Catégories
Livres

Henri Guillemin et Benjamin Constant

 

Catherine Seylaz-Dubuis – photographie de Sophie Godel

Introduction

En juillet 2021, Catherine Seylaz (nom de plume Dubuis), nous proposa un texte relatant un souvenir d’enfance à propos d’une conférence de Guillemin sur Paul Claudel, donnée à Lausanne en 1955.
Texte qui donna lieu à une newsletter diffusée le 14 juillet et dont voici un court extrait :
« …Enfin, voici le souvenir d’un homme allant et venant sur la scène de l’Athénée; il parle de Claudel, et il pleure, tant l’évocation de ce grand poète l’émeut. La salle se tait, figée, la bonne société bourgeoise de Lausanne, embarrassée, ne sait trop comment recevoir ce témoignage à vif, ces propos enflammés auxquels elle n’est guère habituée…. »
Pour lire la lettre, cliquer ici.

Quelques mois plus tard, au mois d’octobre, nous reçûmes un deuxième texte, cette fois-ci consacré aux rapports Henri Guillemin/Charles Péguy.
Pour lire la lettre, cliquer ici.

Puis, à l’occasion de la Nouvelle Année 2022, Catherine Seylaz m’adressa une belle surprise : un échange épistolaire inédit entre Henri Guillemin et une jeune étudiante pleine de fougue qui l’apostrophait vivement au sujet de ses critiques contre Napoléon Bonaparte, dont voici un extrait :
« … les photocopies d’un échange épistolaire datant de 1968 entre son amie Anne Rivier, alors jeune étudiante, et Henri Guillemin, suite à une conférence qu’il venait de donner sur Napoléon 1er….
L’étudiante, avec la fougue de la jeunesse, apostrophait l’historien en lui déclarant son désaccord sur la façon avec laquelle Guillemin avait démoli la statue du héros national.
Guillemin lui répondit aussitôt…
. »

Pour lire la newsletter, cliquer ici

Quelques jours avant le colloque sur Emile Zola (12 novembre 2022), Catherine Seylaz nous a fait parvenir un nouveau texte concernant cette fois-ci Benjamin Constant, personnage qui fait partie des bêtes noires de Guillemin, à côté de George Sand, Alfred de Vigny et quelques autres.

Henri Guillemin, Benjamin Constant et Léonard Burnand.
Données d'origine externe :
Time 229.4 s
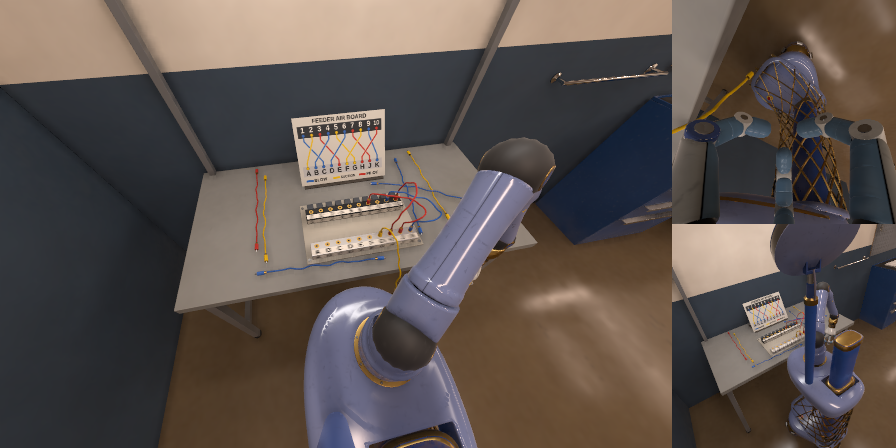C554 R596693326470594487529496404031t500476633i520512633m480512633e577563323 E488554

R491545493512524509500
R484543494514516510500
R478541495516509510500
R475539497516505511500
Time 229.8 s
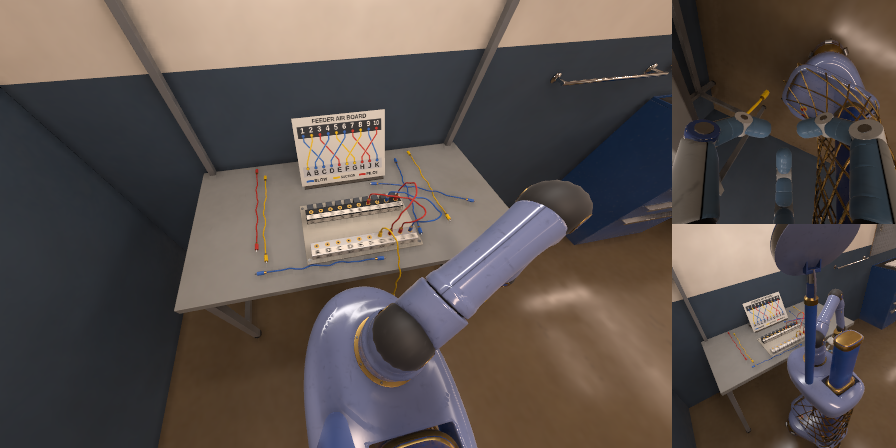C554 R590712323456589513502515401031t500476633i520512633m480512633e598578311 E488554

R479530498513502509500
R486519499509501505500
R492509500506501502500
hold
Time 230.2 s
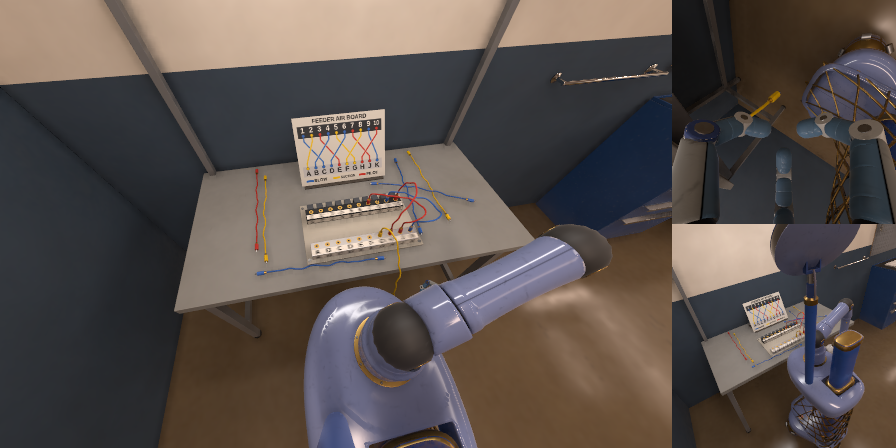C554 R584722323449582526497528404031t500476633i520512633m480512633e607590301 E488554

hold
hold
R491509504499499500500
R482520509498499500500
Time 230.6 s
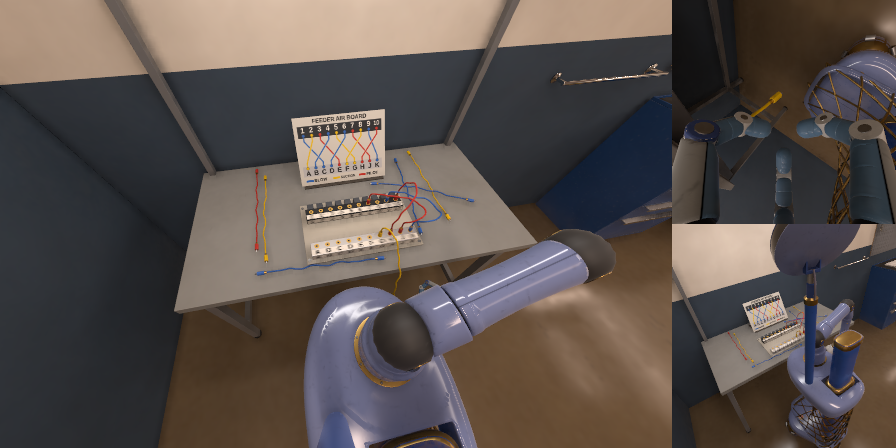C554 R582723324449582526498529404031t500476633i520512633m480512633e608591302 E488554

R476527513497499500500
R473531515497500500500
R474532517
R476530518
Par Catherine Seylaz-Dubuis.

Editions Perrin – 350 pages – 23 €

 

Léonard Burnand a publié en mars 2022 une ample biographie de Benjamin Constant chez Perrin, sobrement intitulée Benjamin Constant. Léonard Burnand dirige l’Institut Benjamin Constant, sis à l’Université de Lausanne, préside l’Association Benjamin Constant, collabore à l’édition des Œuvres complètes de Constant et préside le comité de rédaction des Annales Benjamin Constant.
Il est par ailleurs professeur d’histoire moderne à l’UNIL (Université de Lausanne), et auteur de plusieurs livres. dont Necker et l’opinion publique (2004) et, en collaboration, Germaine de Staël, l’esprit de liberté (Perrin, 2017).
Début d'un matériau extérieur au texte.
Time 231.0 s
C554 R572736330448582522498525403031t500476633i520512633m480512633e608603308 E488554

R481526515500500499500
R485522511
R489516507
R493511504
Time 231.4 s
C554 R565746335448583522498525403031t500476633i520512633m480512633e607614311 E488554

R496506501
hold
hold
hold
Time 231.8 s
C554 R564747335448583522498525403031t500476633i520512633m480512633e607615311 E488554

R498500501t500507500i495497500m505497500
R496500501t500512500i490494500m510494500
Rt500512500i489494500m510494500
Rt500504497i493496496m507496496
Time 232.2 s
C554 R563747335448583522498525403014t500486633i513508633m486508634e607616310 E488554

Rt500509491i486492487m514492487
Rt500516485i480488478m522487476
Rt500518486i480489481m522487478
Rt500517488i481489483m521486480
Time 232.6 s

C’est comme constantien largement reconnu que j’étais impatiente de voir à quelle sauce Burnand allait assaisonner notre Henri Guillemin, dont la détestation de Constant est patente. [cf. Benjamin Constant muscadin – éd. Utovie ; pour en savoir plus cliquer iciN.d.l’E].

Dans son Introduction, Burnand explore « l’image posthume » du personnage, « tout aussi ambivalente que celle qui s’est développée de son vivant1 ». Et il fait une assez large place à Guillemin, qu’il introduit à la suite d’une « prédiction » de François Mauriac, admirateur de Constant  (« Benjamin Constant a des ennemis éternels2 ») : « le redoutable Henri Guillemin s’apprête à descendre dans l’arène pour réactiver la légende noire3. »
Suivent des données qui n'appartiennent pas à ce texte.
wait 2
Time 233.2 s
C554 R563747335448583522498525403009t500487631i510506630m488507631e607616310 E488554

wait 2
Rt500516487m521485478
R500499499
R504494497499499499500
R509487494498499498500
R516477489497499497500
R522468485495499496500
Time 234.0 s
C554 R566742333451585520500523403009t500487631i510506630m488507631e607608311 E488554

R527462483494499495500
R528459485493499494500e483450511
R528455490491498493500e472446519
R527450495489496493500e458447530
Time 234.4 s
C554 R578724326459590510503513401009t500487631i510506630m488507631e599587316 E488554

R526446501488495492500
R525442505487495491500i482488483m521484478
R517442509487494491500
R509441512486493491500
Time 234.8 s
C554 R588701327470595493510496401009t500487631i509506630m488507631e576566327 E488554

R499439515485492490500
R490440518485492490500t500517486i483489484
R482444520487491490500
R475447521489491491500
Disons tout de suite que les propos de Burnand m’ont surprise par leur modération.
Je m’attendais à une exécution en règle, et certes, les termes « en prétendant révéler », « ces prétendus imposteurs », « une prétendue “conspiration du silence”», accumulés sur quelques lignes, soulignent les sérieuses réserves du chercheur à l’égard de la démarche de l’historien Guillemin. Ce dernier « affectionne le genre du livre “à charge” », « cherche à déboulonner certaines idoles », possède « un tableau de chasse bien garni », « mène contre Benjamin une croisade acharnée […], véritable entreprise de démolition », etc.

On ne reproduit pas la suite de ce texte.